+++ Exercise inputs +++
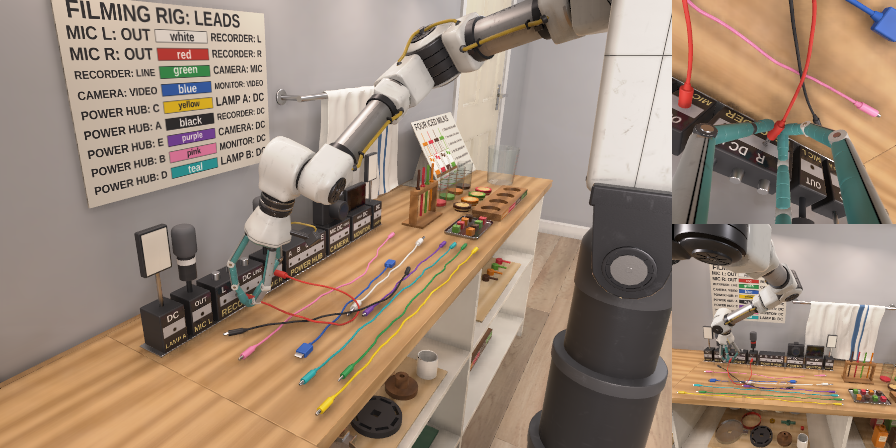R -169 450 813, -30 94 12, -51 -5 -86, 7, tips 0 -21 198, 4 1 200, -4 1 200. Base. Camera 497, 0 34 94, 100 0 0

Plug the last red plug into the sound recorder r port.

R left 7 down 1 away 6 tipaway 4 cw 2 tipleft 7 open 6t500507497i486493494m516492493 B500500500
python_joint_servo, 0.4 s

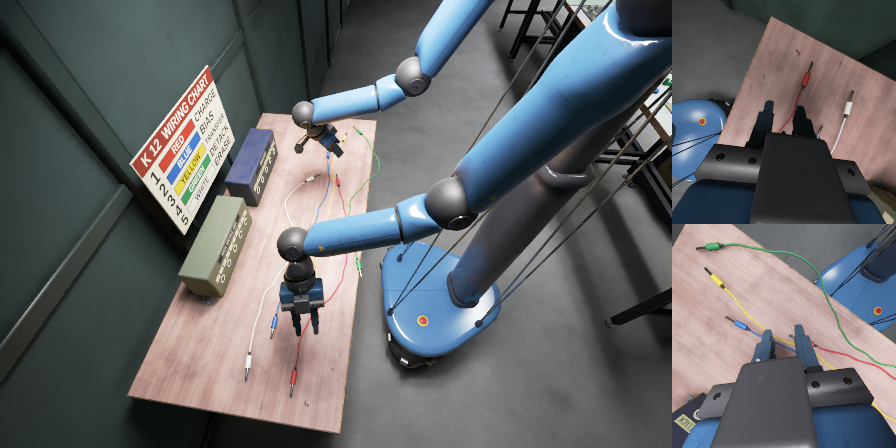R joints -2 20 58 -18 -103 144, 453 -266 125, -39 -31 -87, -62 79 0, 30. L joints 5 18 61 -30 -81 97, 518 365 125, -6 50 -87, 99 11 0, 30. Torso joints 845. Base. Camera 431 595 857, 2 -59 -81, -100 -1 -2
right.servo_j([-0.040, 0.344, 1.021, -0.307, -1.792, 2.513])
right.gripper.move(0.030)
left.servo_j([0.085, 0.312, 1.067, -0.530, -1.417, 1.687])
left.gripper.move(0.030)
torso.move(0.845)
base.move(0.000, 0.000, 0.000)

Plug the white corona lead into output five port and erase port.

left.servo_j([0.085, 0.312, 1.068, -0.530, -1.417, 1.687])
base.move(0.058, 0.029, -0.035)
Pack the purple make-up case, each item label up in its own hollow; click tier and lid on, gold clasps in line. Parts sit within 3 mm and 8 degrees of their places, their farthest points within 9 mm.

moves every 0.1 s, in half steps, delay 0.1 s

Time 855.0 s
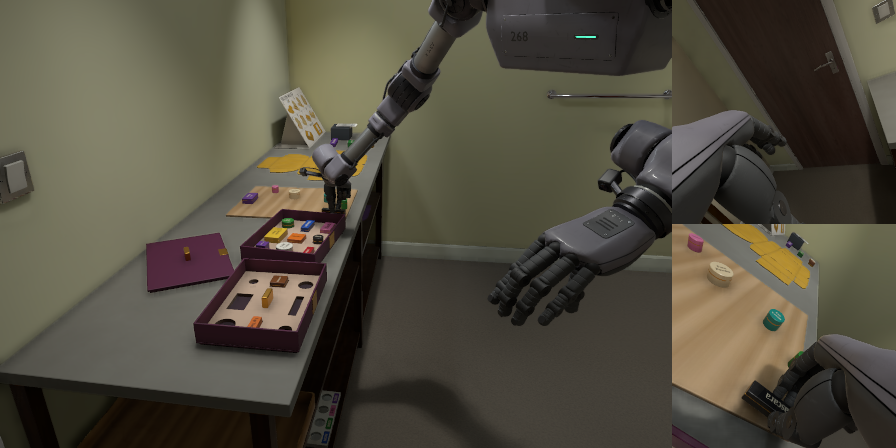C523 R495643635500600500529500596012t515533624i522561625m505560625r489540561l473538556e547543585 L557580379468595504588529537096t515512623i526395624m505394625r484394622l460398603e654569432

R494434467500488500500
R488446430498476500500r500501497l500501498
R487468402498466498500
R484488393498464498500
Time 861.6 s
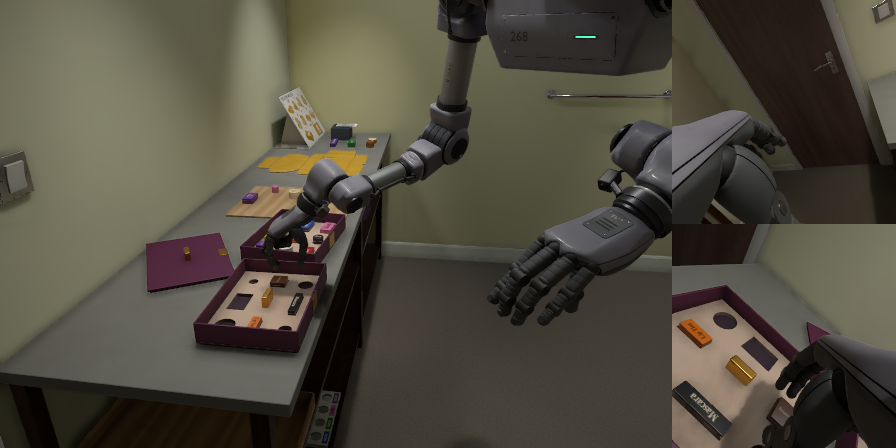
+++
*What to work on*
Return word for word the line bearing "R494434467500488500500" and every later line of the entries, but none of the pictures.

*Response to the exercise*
R494434467500488500500
R488446430498476500500r500501497l500501498
R487468402498466498500
R484488393498464498500
Time 861.6 s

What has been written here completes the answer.